Potter sniffed through his nose, and the wheezing sound was loud in the quiet only broken by their footsteps. Draco's nose wrinkled—the least Potter could do was try not to get him sick. He was listening to him after all… though he wasn't sure he wanted to. "But Aunt Petunia knew them, or at least mom." Potter interrupted, and Draco reluctantly focused.

"So every day I'd change something about myself. I didn't get to see mirrors most of the time, but Dudley always told me what I did, so that wasn't a problem. My nose even turned blue with pink spots one day. They all screamed." Potter had a fond smile on his face, and this was starting to feel creepy. But now that Draco was here, he couldn't leave. It was enrapturing in a spooky, malicious way—and more than unease settled in Draco's stomach at that thought.

"But eventually I got it right." Potter said. "Eventually you always do. I learned that early on, that you can succeed at games with enough time and patience. And I got a good answer to the game."

Potter was quiet for a long time after this.

Draco interrupted the musing silence. "What was the answer?" Draco asked civilly, beyond horrified at his action but needing to know. "How do you win your Parents Love You game?"

"Oh, you don't win," Potter cut in dismissively, shaking his head lightly and coming out of whatever resided in his head. "It doesn't work that way in long games. But I got my greatest success. Because all you need to do to play is to get the most people in the whole wide world to talk about your family, your real family, without bringing it up. It's fun."

And Potter's face finally turned towards him, the first deliberate action in all this cursed talk. His hand rose to his scar, and for the slightest second, the smallest amount of time Draco had ever been forced to see and process and be done with something, Potter's eyes flicked brown. A light, normal, pleasing brown that made his face glow and look like a ordinary teenage boy, instead of the uptight Boy-Who-Lived, responsible for the Wizarding World.

It looked nice.

And then it was over, and Potter lowered his hand and smiled absently and seemed to come to himself. Grey eyes were left staring deep into glazed green, a green that Draco had never noticed never quite smiled, never quite showed anything. A green with a film of blankness and white and artificialness that he bet no one had ever noticed before.

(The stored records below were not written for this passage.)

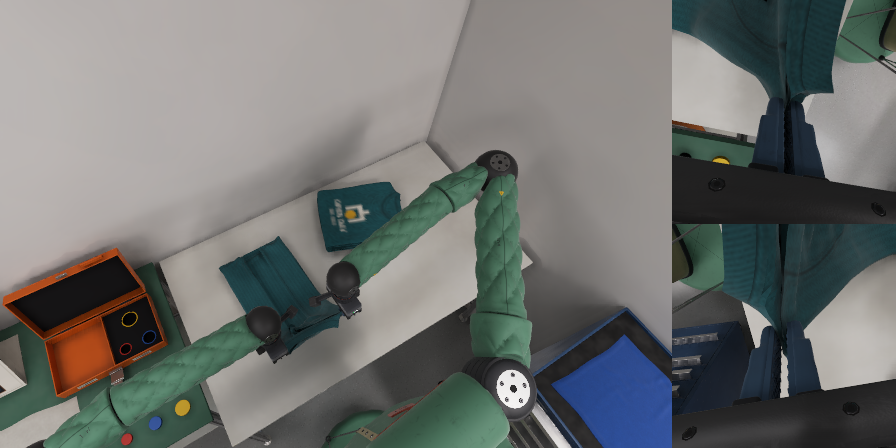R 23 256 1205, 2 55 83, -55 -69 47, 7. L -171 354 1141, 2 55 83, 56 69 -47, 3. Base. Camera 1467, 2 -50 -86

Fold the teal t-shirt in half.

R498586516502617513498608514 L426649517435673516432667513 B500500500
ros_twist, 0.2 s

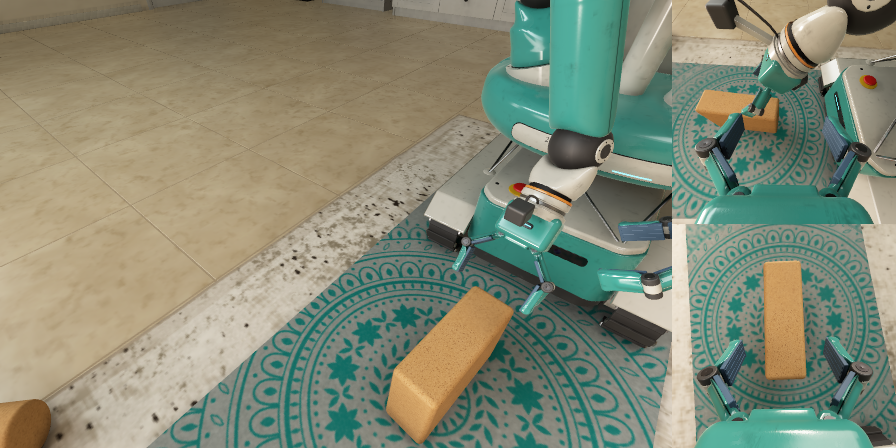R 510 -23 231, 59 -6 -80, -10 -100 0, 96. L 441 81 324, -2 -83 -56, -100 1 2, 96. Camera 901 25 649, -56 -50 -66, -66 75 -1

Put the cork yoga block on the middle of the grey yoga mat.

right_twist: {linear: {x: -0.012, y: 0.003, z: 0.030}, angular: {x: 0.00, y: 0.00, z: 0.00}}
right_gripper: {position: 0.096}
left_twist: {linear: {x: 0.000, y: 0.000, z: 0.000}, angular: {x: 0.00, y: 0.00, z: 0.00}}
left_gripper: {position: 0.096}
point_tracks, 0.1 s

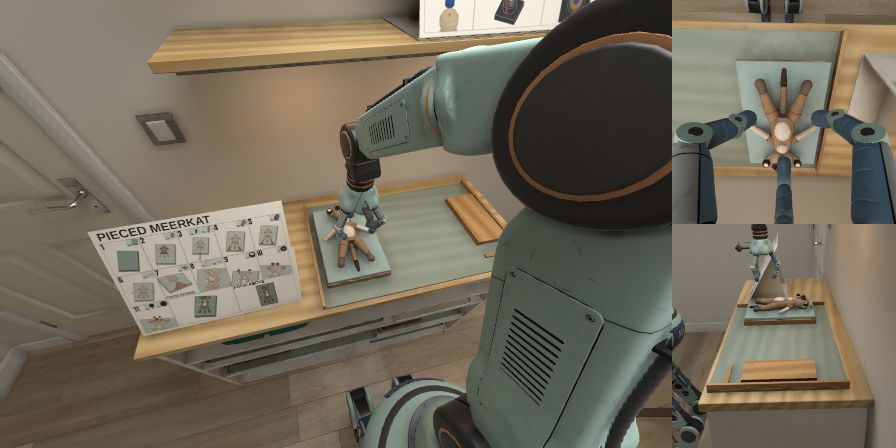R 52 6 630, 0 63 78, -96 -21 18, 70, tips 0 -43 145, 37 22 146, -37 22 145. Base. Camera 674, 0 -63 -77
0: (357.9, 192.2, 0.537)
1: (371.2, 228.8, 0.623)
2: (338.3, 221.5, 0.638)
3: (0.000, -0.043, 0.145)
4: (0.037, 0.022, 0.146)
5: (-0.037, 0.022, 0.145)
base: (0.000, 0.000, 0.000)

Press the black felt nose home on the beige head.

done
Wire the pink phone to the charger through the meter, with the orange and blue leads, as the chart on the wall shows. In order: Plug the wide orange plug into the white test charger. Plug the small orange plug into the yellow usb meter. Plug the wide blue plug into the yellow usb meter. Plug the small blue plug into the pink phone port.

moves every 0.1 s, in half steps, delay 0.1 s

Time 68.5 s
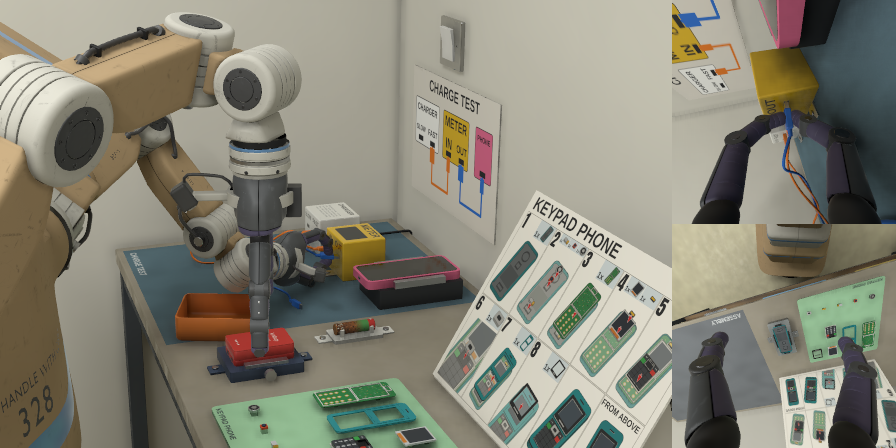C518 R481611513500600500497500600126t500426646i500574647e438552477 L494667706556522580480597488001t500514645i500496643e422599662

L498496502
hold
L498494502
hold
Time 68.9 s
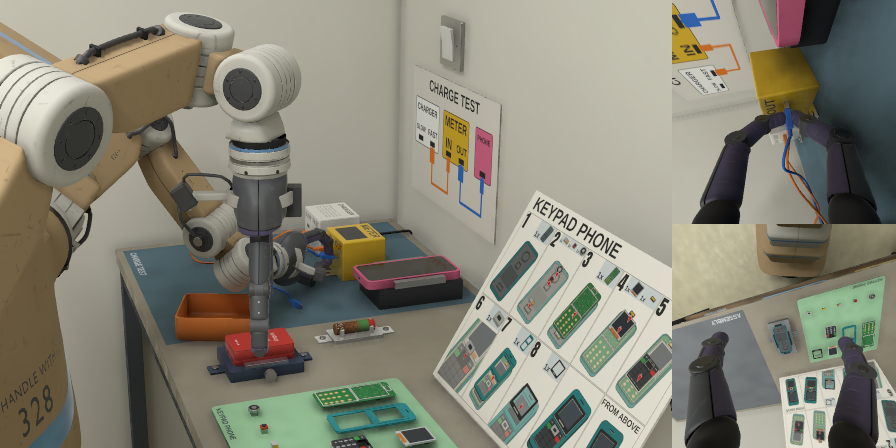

"What are you looking at?" Potter barked, and Draco looked at him blankly.

"Why are your eyes green?" he asked back.

There was a startled silence, and then the softest of the absent look Draco had been shown all this time returned.

"They're Lily's eyes."

Draco's step faltered. Harry's hand strayed upward and Draco heard a horrified accidental magic! ring in his brain. Harry's eyes flickered—green and brown, green and brown, green and for the quickest three seconds it took Potter to speak on brown…

"Do you want to play?"

Draco shook his head frantically.

Potter's hand fell. And his eyes turned green.